In this embodiment, the light sensing unit 200 is located between two adjacent light emitting units 100, so as to better receive the reflected light of the fingerprint.

In the present embodiment, the substrate 10 is a flexible transparent PI substrate, mainly made of polyimide, and the PI material can effectively improve the light transmittance.

In this embodiment, the thin-film transistor layer 20 is disposed on the upper surface of the substrate 10, and the thin-film transistor layer 20 sequentially includes, from bottom to top, a first buffer layer 201, a substrate 202, a second buffer layer 203, a first gate insulating layer 204, a second gate insulating layer 205, a dielectric layer 206, a passivation layer 207, a first planarization layer 208, and a second planarization layer 209.

The thin-film transistor layer 20 further includes a first active layer, a second active layer, a first gate electrode, a second gate electrode, a third gate electrode, a fourth gate electrode, a source/drain electrode, and a conductive layer.

The first active layer and the second active layer are disposed on the upper surface of the second buffer layer 203 far from the substrate 202, and are disposed at the same layer and at an interval.

The first gate and the second gate are disposed on the upper surface of the first gate insulating layer 204 away from the second buffer layer 203, and are disposed at the same layer and at intervals.

The third gate and the fourth gate are disposed on the upper surface of the second gate insulating layer 205 away from the first gate insulating layer 204, and are disposed at the same layer and at intervals.

The source/drain is disposed on the upper surface of the dielectric layer 206 away from the second gate insulating layer 205.

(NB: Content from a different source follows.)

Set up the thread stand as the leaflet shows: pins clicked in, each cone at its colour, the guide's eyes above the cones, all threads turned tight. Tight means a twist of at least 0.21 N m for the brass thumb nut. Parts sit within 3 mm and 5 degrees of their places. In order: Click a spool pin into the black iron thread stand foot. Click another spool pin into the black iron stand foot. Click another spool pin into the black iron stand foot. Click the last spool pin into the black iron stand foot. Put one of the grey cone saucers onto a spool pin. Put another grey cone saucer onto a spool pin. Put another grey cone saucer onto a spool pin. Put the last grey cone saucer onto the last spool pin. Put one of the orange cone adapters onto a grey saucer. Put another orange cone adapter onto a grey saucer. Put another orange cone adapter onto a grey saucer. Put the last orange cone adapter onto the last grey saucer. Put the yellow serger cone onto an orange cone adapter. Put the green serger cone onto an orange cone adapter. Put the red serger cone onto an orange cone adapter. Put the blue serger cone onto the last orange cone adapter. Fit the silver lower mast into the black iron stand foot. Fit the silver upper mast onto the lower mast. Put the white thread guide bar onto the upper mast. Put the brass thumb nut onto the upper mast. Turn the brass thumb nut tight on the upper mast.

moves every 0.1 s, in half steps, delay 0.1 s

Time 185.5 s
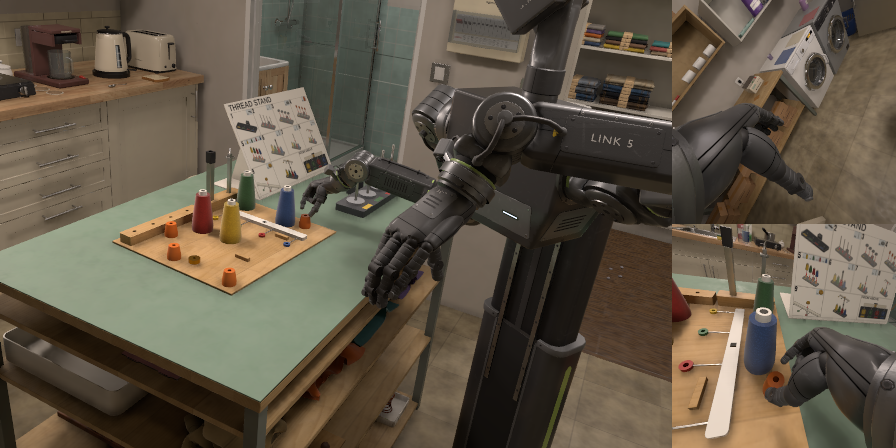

The conductive layer is disposed on the upper surface of the first planar layer 208 away from the second planar layer 209.

In this embodiment, the first active layer, the first gate electrode and the third gate electrode are in one-to-one correspondence on the substrate 10.

The second active layer, the second gate electrode, and the fourth gate electrode are in one-to-one correspondence on the substrate base plate 10.

In this embodiment, the light emitting unit 100 includes the first active layer, the first gate electrode, the third gate electrode, and the source/drain electrodes, which are stacked.

The photosensitive unit 200 includes the second active layer, the second gate, the fourth gate, and a conductive layer, which are stacked.

The source/drain electrodes are overlapped with the projection of the conductive layer on the substrate 10, and the overlapped portion is located at the gap between the light emitting unit 100 and the light sensing unit 200, so that the aperture ratio of the display panel is not affected.

The source/drain electrodes are data signal traces (Vdate), and the conductive layer is read-write signal traces (RW).

In this embodiment, the materials used for the first buffer layer 201, the second buffer layer 203, the first gate insulating layer 204, the second gate insulating layer 205, and the dielectric layer 206 are inorganic materials, including one of silicon nitride, silicon oxide, or silicon oxynitride, which is not limited in this embodiment.

In this embodiment, the light emitting device layer 30 is disposed on the upper surface of the thin-film transistor layer 20 away from the substrate 10.

The light-emitting device layer 30 includes an anode 301, a light-emitting layer 302, and a cathode 303, which are stacked.

The anode 301 is disposed on the upper surface of the second planar layer 209 away from the first planar layer 208, and the anode 301 is connected to the source/drain through the via.

The light emitting layer 302 includes sub-pixels on the substrate 10 corresponding to the pixel driving circuits one to one.

The sub-pixel includes one of a red sub-pixel (R), a green sub-pixel (G), and a blue sub-pixel (B).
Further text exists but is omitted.